Deborah Crombie: A Bitter Feast

I don’t think there was a book I was more excited to read this year than this one and happily, I wasn’t disappointed.  It’s been three long years since the last novel, The Garden of Lamentations, and I have missed Crombie’s perceptive take on human nature.  It’s character that dominates her novels.  Characters are the alpha and omega of her writing, and this book is no exception to the rule.

I have to say I nearly swooned when I discovered the book was set in the Cotswolds.  There can be no more English village-y type setting, and contemporary writers from Erin Hart to Elizabeth George to G.M. Malliet have taken this classic setting and run with it.  There’s a depth to Deborah Crombie’s writing that sets her apart, and it percolates through every detail of her novels, from setting to plot to whatever she has chosen to examine in a particular book.

In this novel, its food (and to a lesser degree, gardens) but its food that dominates as well as the passion of Chef Viv Holland.  As Gemma and Duncan head out to their coworker Melody’s family mansion in the Cotswolds for a weekend with their children, they take separate cars due to complicated schedules.  Duncan, unfortunately, is involved in a crash on the way there and this also colors the novel’s events.

Duncan’s crash occurs because someone has crashed into him, and the occupants of the other car are dead at the scene.  The story revolves around this occurrence.  Because Duncan is not quite himself thanks to the accident, as well as operating as a guest in someone’s house not to mention as a guest of the local police department, his involvement in the crime is slightly removed, but his perceptions are almost sharper, as he’s observing from the outside.

Because this village – Lower Slaughter, an apt name for a village in a mystery novel, if ever there was one – is small and tightly bound together, everyone knows everyone else.  One of the dead passengers in the crash proves to be a famous chef, well known to Viv personally, and the encounter they had in the pub kitchen where Viv works shortly before his death  is heated and overheard by many.

It takes the rest of the novel to drill down to what it is that bound Viv and the famous chef to one another, why Viv’s eleven year old daughter is furious with her, and the relationships that exist between the various coworkers at the pub.

Melody’s lovely house and parents form the other arm of the book. Melody’s mother is involved as she is giving a charity luncheon where Viv is the chef.  Her father is a well-known newspaper publisher and she’s been shy about sharing the fact of who she is with her co-workers, though she’s brought three of them home with her for the weekend.
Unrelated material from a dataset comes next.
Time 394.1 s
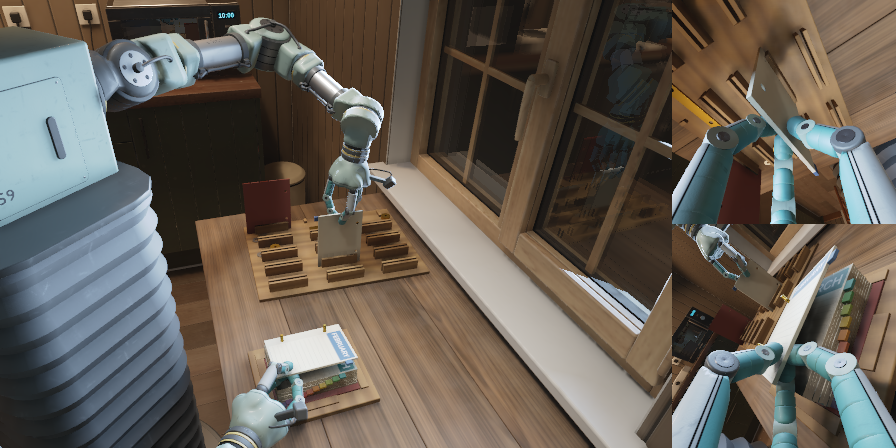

I wouldn’t call this a police procedural, though it is one. I’d call it more of a character procedural.  The characters, personalities, strengths and weaknesses of every person in the novel all play into the eventual outcome of the story.  Each reveal is an organic one, coming naturally from the one before.  This is a seamless, beautiful read, one of the best of the year.

 

And for the curious, you might look up the gardens of Gertrude Jekyll as well as The Slaughters Manor House.  Deborah Crombie’s research must be a real delight.